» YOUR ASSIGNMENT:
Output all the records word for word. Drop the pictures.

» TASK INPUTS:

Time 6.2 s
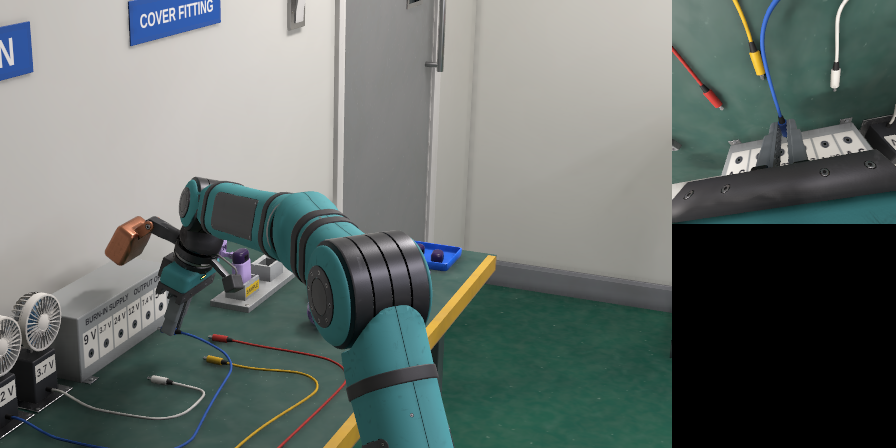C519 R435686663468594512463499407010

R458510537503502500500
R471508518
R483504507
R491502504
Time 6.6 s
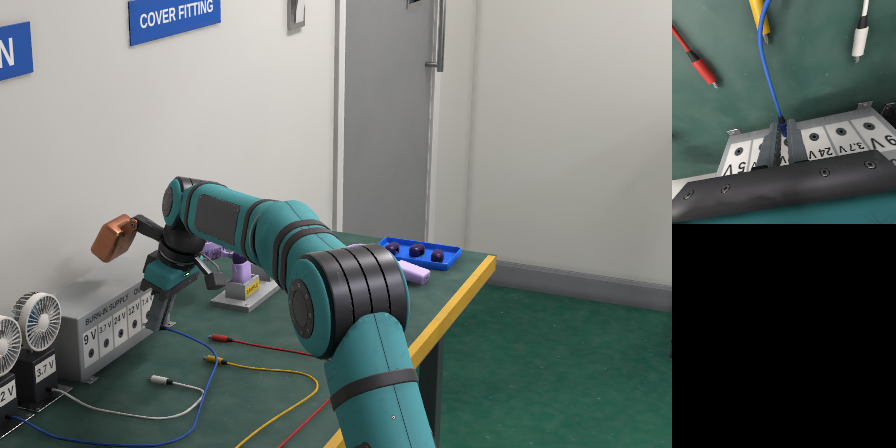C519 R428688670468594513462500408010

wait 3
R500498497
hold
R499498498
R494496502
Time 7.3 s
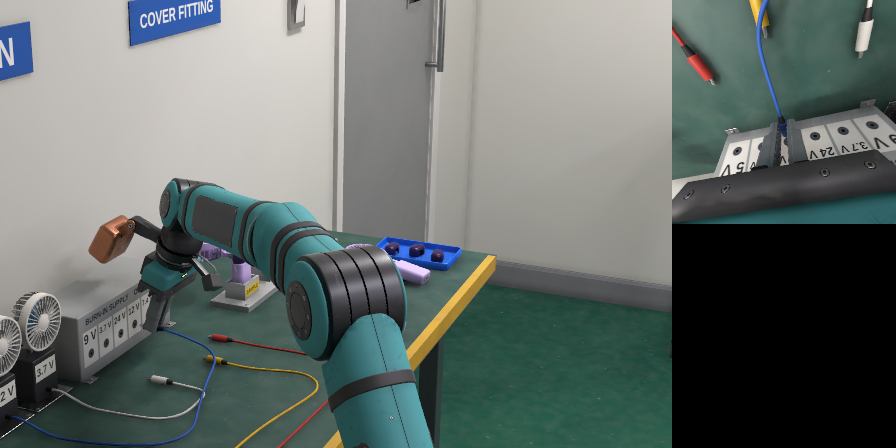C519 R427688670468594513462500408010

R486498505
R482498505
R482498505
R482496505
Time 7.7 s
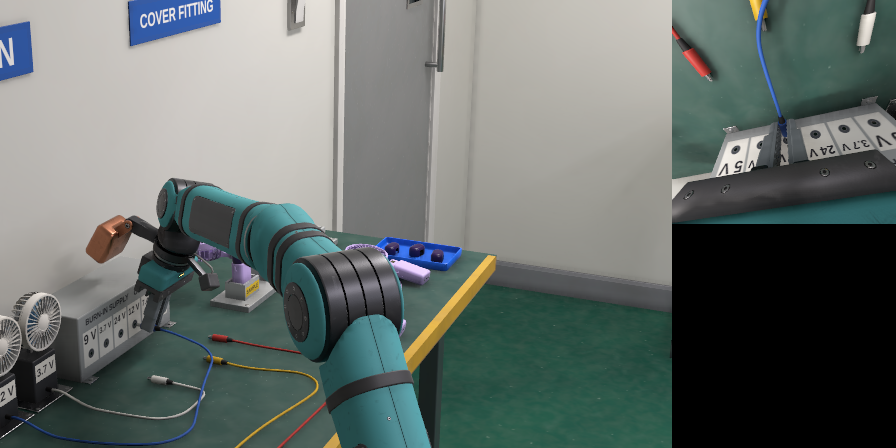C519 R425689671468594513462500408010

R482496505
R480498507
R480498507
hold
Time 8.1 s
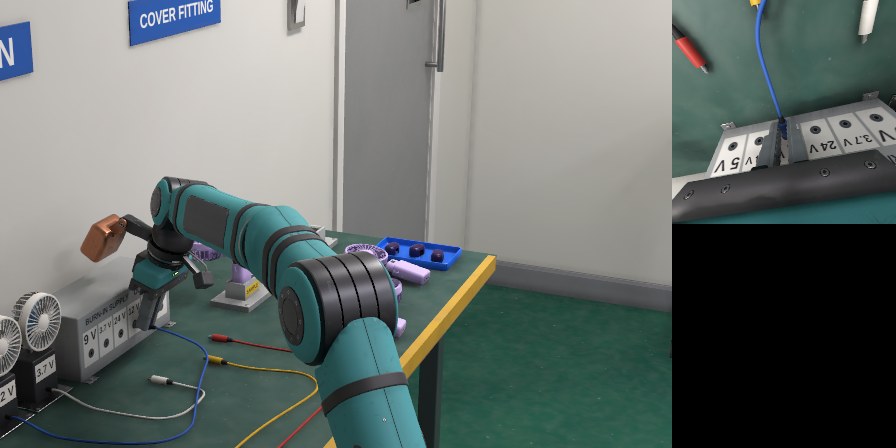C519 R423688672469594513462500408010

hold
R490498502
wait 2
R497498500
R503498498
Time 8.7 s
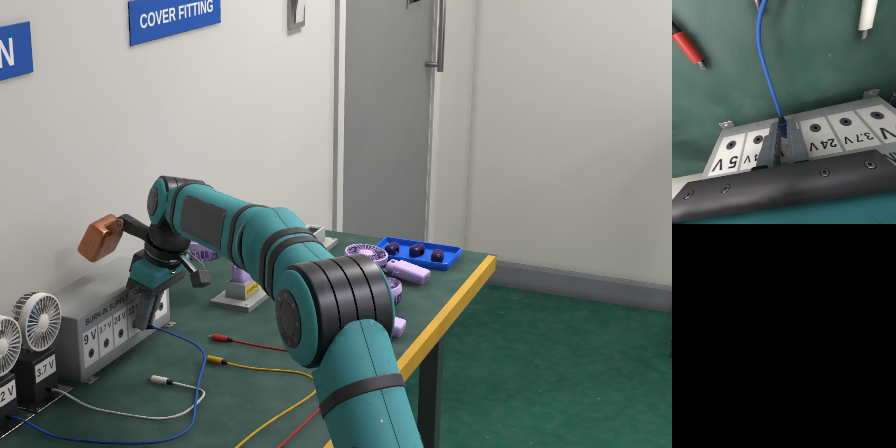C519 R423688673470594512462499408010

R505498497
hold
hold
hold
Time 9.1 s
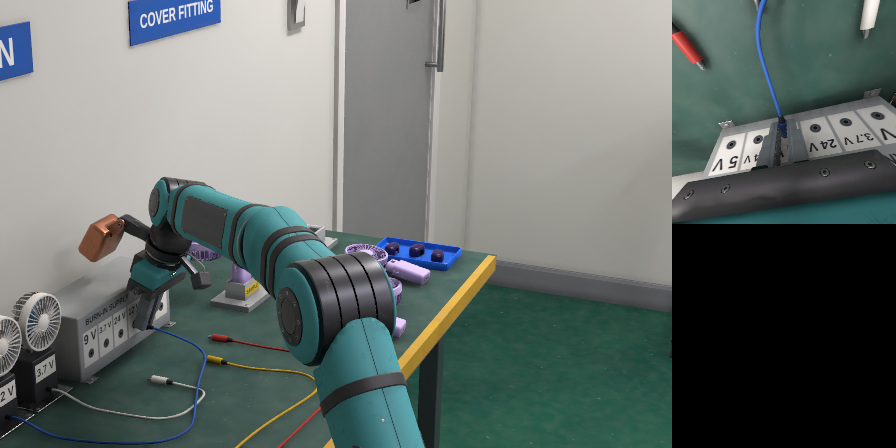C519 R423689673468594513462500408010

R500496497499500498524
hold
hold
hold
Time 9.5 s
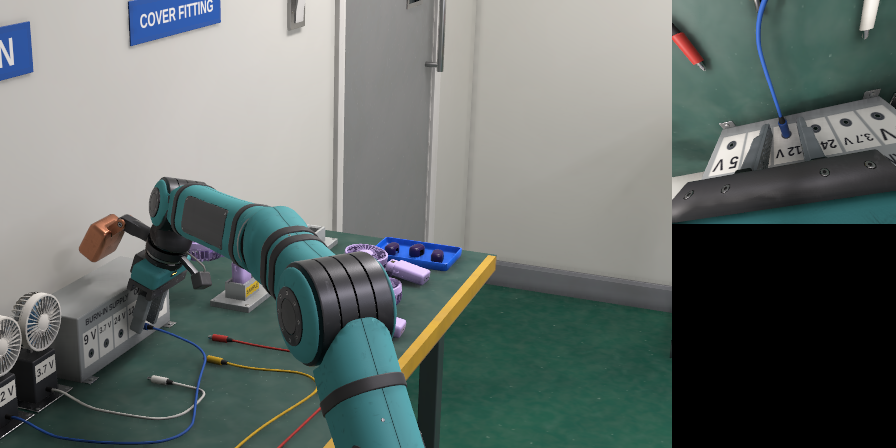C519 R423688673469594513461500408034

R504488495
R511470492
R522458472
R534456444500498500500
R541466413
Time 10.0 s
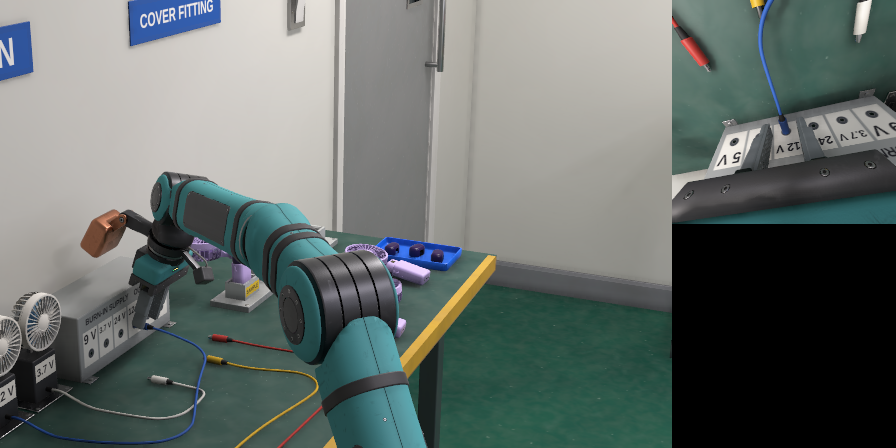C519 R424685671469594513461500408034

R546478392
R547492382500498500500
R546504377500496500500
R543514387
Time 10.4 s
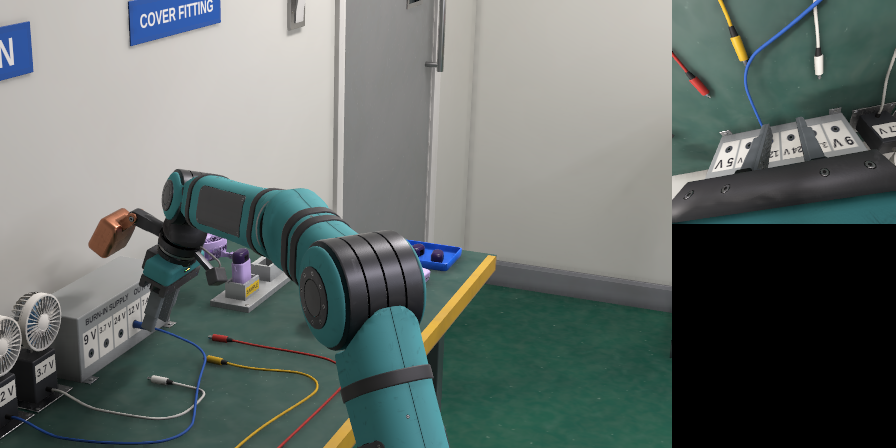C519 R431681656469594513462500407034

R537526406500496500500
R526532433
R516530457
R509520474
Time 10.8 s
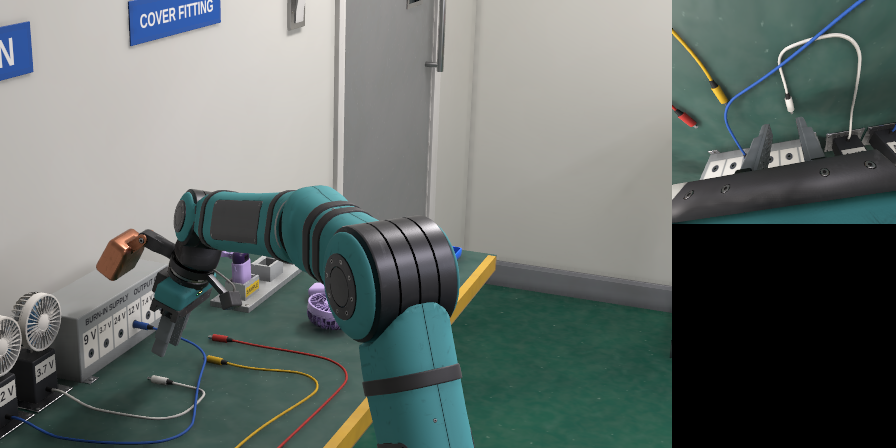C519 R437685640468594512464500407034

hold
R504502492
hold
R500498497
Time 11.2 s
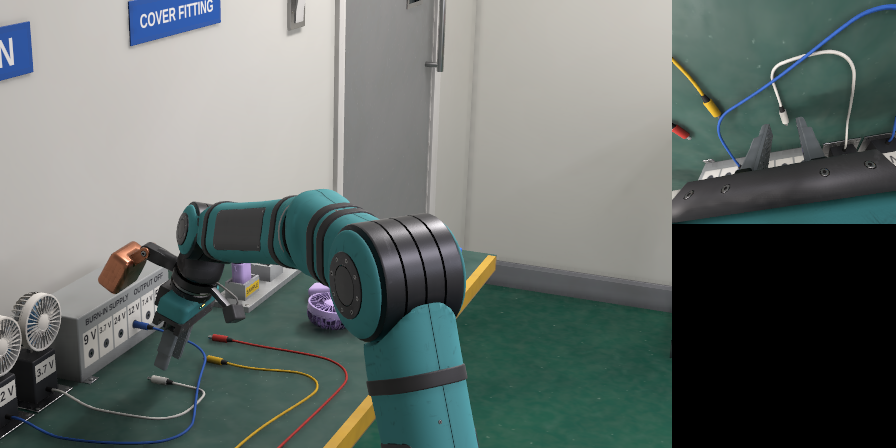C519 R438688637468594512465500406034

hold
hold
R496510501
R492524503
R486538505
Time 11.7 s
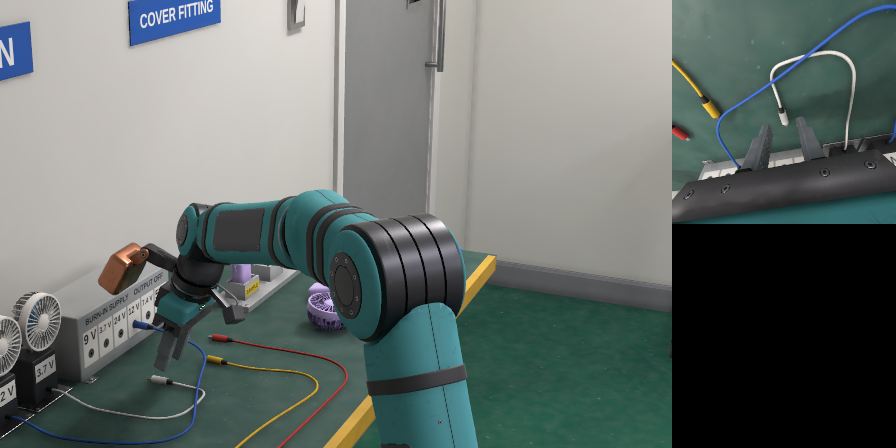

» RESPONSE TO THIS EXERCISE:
Time 6.2 s
C519 R435686663468594512463499407010

R458510537503502500500
R471508518
R483504507
R491502504
Time 6.6 s
C519 R428688670468594513462500408010

wait 3
R500498497
hold
R499498498
R494496502
Time 7.3 s
C519 R427688670468594513462500408010

R486498505
R482498505
R482498505
R482496505
Time 7.7 s
C519 R425689671468594513462500408010

R482496505
R480498507
R480498507
hold
Time 8.1 s
C519 R423688672469594513462500408010

hold
R490498502
wait 2
R497498500
R503498498
Time 8.7 s
C519 R423688673470594512462499408010

R505498497
hold
hold
hold
Time 9.1 s
C519 R423689673468594513462500408010

R500496497499500498524
hold
hold
hold
Time 9.5 s
C519 R423688673469594513461500408034

R504488495
R511470492
R522458472
R534456444500498500500
R541466413
Time 10.0 s
C519 R424685671469594513461500408034

R546478392
R547492382500498500500
R546504377500496500500
R543514387
Time 10.4 s
C519 R431681656469594513462500407034

R537526406500496500500
R526532433
R516530457
R509520474
Time 10.8 s
C519 R437685640468594512464500407034

hold
R504502492
hold
R500498497
Time 11.2 s
C519 R438688637468594512465500406034

hold
hold
R496510501
R492524503
R486538505
Time 11.7 s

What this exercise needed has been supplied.